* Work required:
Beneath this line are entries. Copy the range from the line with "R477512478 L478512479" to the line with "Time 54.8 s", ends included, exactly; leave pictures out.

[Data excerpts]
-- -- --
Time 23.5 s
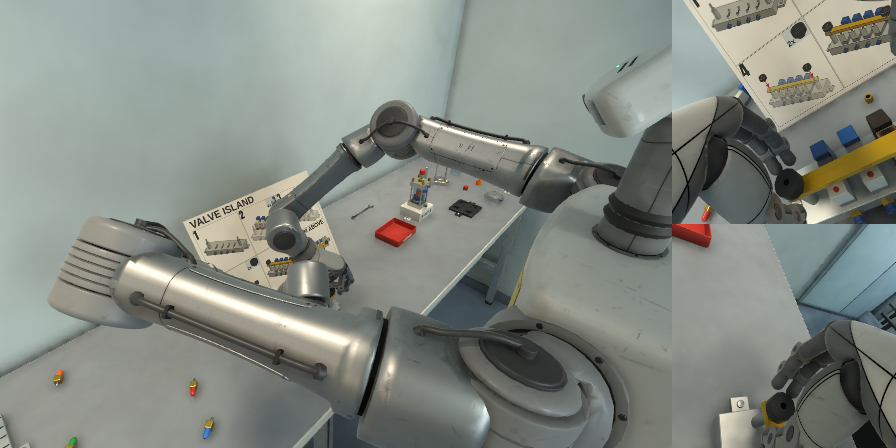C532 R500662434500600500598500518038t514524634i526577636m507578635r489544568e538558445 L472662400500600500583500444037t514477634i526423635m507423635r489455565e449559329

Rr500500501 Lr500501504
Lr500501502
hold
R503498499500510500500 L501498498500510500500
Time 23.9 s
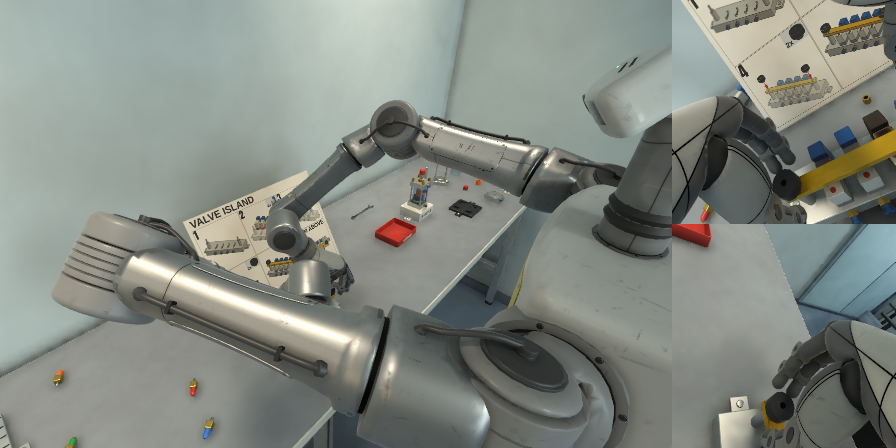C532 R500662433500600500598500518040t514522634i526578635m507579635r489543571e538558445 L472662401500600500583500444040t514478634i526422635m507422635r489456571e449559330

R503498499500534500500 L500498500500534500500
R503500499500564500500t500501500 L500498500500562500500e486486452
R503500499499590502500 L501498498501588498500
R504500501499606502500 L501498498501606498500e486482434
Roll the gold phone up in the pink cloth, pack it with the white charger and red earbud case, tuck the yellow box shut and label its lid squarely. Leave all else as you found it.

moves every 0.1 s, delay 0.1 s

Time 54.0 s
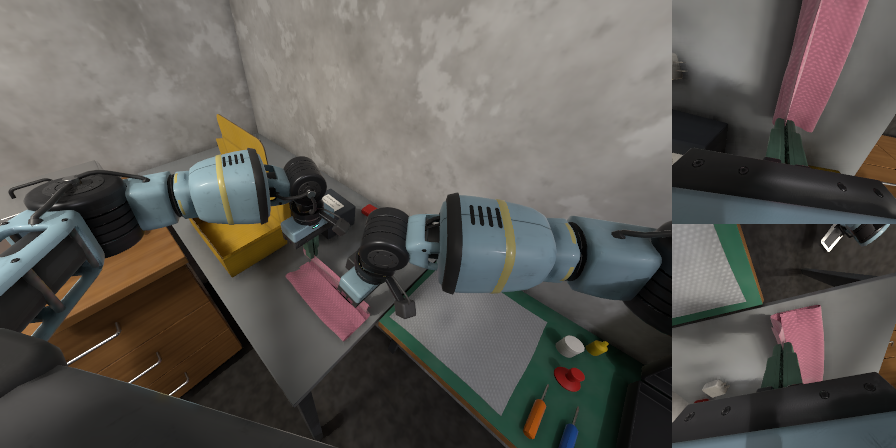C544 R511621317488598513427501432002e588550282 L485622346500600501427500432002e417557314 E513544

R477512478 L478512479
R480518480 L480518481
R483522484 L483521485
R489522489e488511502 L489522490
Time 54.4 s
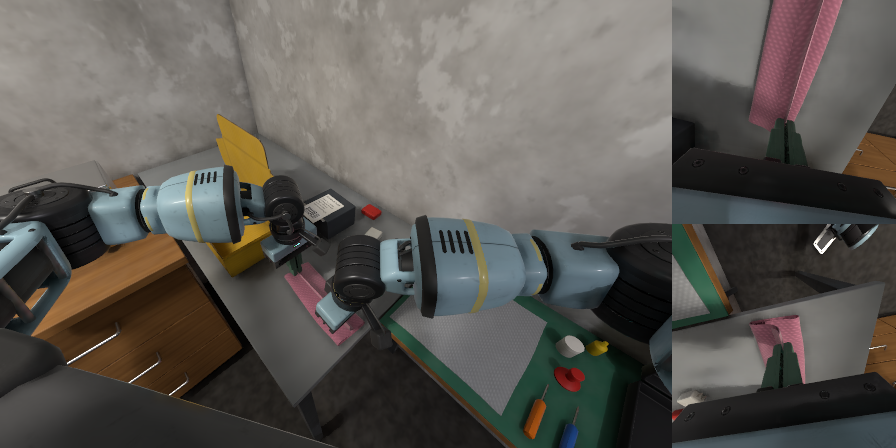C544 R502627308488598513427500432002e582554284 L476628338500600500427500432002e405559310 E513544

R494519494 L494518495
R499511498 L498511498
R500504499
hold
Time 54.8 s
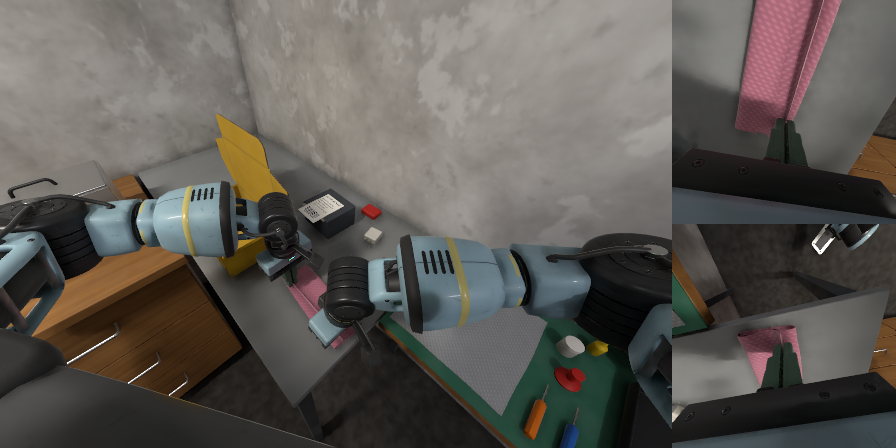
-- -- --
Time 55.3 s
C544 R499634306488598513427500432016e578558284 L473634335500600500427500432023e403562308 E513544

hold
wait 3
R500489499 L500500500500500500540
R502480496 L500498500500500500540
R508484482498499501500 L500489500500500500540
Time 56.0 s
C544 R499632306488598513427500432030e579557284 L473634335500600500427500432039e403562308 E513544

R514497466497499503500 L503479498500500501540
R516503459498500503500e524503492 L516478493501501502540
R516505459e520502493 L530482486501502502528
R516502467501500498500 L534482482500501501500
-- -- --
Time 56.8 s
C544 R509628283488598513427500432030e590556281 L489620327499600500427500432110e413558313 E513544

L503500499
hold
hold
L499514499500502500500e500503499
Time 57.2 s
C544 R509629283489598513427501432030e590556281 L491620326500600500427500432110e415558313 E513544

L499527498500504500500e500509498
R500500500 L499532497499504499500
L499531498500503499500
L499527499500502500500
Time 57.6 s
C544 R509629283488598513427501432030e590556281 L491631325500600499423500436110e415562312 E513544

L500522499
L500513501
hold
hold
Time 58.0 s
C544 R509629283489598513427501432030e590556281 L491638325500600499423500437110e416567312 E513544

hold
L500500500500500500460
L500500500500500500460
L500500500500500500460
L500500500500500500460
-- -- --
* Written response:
R477512478 L478512479
R480518480 L480518481
R483522484 L483521485
R489522489e488511502 L489522490
Time 54.4 s
C544 R502627308488598513427500432002e582554284 L476628338500600500427500432002e405559310 E513544

R494519494 L494518495
R499511498 L498511498
R500504499
hold
Time 54.8 s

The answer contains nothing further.